Private Pilot Requirements – Aeronautical Requierments

In this Article I am going to go over the Aeronautical Knowledge part of your flight training. Remember there are two parts of your training in order to get your pilot certificate.

1: Aeronautical Knowledge: The Knowledge required for your FAA Written Test

2: Aeronautical Experience: This is all of your flying

There is a written test for the Aeronautical Knowledge Portion of your Training.

There are many different subject areas that you will need to cover in order to pass this test. There are also many different ways to get the study materials for this. The Regulation for the Subject areas required is listed below:

(a) General. A person who is applying for a private pilot certificate must receive and log ground training from an authorized instructor or complete a home-study course on the aeronautical knowledge areas of paragraph (b) of this section that apply to the aircraft category and class rating sought.

(b) Aeronautical knowledge areas.

(1) Applicable Federal Aviation Regulations of this chapter that relate to private pilot privileges, limitations, and flight operations;

(2) Accident reporting requirements of the National Transportation Safety Board;

(3) Use of the applicable portions of the “Aeronautical Information Manual” and FAA advisory circulars;

(4) Use of aeronautical charts for VFR navigation using pilotage, dead reckoning, and navigation systems;

(5) Radio communication procedures;

(6) Recognition of critical weather situations from the ground and in flight, windshear avoidance, and the procurement and use of aeronautical weather reports and forecasts;

(7) Safe and efficient operation of aircraft, including collision avoidance, and recognition and avoidance of wake turbulence;

(8) Effects of density altitude on takeoff and climb performance;

(9) Weight and balance computations;

(10) Principles of aerodynamics, powerplants, and aircraft systems;

(11) Stall awareness, spin entry, spins, and spin recovery techniques for the airplane and glider category ratings;

(12) Aeronautical decision making and judgment; and

(13) Preflight action that includes-

(i) How to obtain information on runway lengths at airports of intended use, data on takeoff and landing distances, weather reports and forecasts, and fuel requirements; and

(ii) How to plan for alternatives if the planned flight cannot be completed or delays are encountered.

In most cases the flight schools you are looking at will have what is called a “Private Pilot Kit ” This will include most of the things you need depending on which kits are offered by the flight school. I have listed the best kits in the free report.
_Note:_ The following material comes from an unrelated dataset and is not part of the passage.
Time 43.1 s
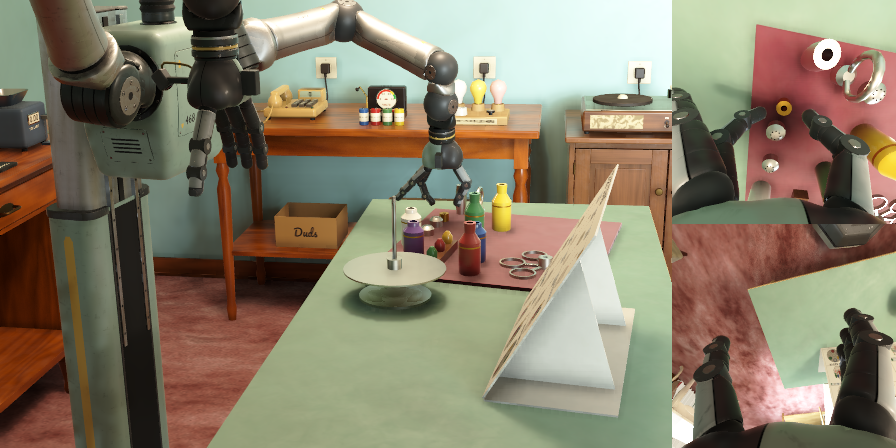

In most cases the private pilot kits will cost between $150 – $200. For some people this is the easiest way to go.

There are other options also. You can buy all of the materials individually . I will list them again here for you. The things you will need to get started are listed below:

Fuel Tester

Fuel Tank Gauge

Aircraft Pilot Operating Handbook (POH) This is for the make and model of the plane you use for training.

Pilot Logbook

Maps: Sectional Chart and Terminal Chart if applicable.

Flight Planning Sheets

Course Plotter

E6B Flight Computer

Private Pilot Practical Test Standards

Text book: You will also need a text book with all the aeronautical knowledge areas in it. There are many books out there that cover this. The top companies that produce these books are ASA, GLEIM and JEPPESON. They are all pretty much called “Private Pilot Manuals”. In most cases they come as part of a Private Pilot Kit.

These Textbooks cover all the material covered by the FAA books. Most of the aeronautical knowledge is taken from four books.

The Pilots Handbook of Aeronautical Knowledge

The Airplane Flying Handbook

Aviation Weather

Aviation Weather Services

Some People like the Full Textbooks that have all the information in one spot.

The Written Test: The FAA written test is the last thing you will need to do. Some people may decide to take this test before they even start flying. Others will wait until the week of their flight test. It is a good review for the oral portion of your flight test if you wait until closer to your flight test. I would advise that you purchase a written test preparation guide. They will usually run about $15. I have links to those in your free report.

There are also many weekend seminars out there that will prepare you for the written test in one weekend or a few nights during the week.

It is really up to you how you want to handle this. You just can’t take your flight test without it being done. I recommend to my students that they have it done by the time you are in the cross country phase of your training. Your instructor will cover all of these areas through out your training also.